Data Pipelines

A data pipeline is the sequence of processes that transforms raw data into a form suitable for model training or inference. Reliable, scalable data pipelines are a prerequisite for production ML systems.

Pipeline Stages

Raw data sources
  → Ingestion
  → Validation
  → Transformation / Preprocessing
  → Splitting (train / val / test)
  → Feature computation
  → Storage (feature store / artifact store)
  → Consumption by training job

Data Ingestion

Batch ingestion: load data periodically (hourly, daily). Simple; data is not immediately fresh.

Streaming ingestion: process events as they arrive (Kafka, Kinesis, Pub/Sub). Near-real-time; more complex.

Change Data Capture (CDC): track row-level changes in a source database; emit them as a stream to the pipeline.

Common sources: databases (PostgreSQL, MySQL), object storage (S3, GCS), data warehouses (BigQuery, Snowflake), external APIs, web scrapes.

Data Validation

Catch data quality issues before they propagate to model training.

Schema validation: check that columns have the expected types, nullability, and value ranges.

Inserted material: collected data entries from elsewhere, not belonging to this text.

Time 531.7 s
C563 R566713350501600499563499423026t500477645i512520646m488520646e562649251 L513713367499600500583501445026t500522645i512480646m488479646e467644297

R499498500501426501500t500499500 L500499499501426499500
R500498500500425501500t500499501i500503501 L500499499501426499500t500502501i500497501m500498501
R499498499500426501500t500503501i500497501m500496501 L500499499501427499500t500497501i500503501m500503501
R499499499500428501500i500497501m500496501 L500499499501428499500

Distribution checks: compare feature statistics to a reference baseline. Flag significant deviations:

  • Mean / standard deviation shift.
  • Null rate change.
  • Categorical cardinality change.

Great Expectations: define data quality assertions as “expectations”; generate an HTML report of pass/fail. Widely used in production.

TFX Data Validation (TFDV): compute schema and statistics from training data; validate serving data against the schema.

Data Transformation

Normalization and standardization: see preprocessing for specific techniques.

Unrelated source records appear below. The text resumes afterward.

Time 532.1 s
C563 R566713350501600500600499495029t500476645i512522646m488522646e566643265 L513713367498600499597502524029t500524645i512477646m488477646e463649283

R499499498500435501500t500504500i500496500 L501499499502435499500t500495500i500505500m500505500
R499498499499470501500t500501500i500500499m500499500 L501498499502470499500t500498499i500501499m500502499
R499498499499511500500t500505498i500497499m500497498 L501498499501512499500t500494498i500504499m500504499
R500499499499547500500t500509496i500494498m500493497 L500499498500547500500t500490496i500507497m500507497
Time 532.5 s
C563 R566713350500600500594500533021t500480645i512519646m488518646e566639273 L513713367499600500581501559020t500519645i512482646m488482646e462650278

Encoding: encode categorical variables (one-hot, label encoding, target encoding, embedding).

Imputation: handle missing values (mean fill, forward fill, model-based imputation).

Aggregation: roll up raw events to session-level, user-level, or time-window features.

Join enrichment: join raw events with reference tables (user profiles, item metadata) to add contextual features.

ETL vs. ELT

ETL (Extract-Transform-Load): transform data before loading into the target store. Traditional; transformation happens outside the data warehouse.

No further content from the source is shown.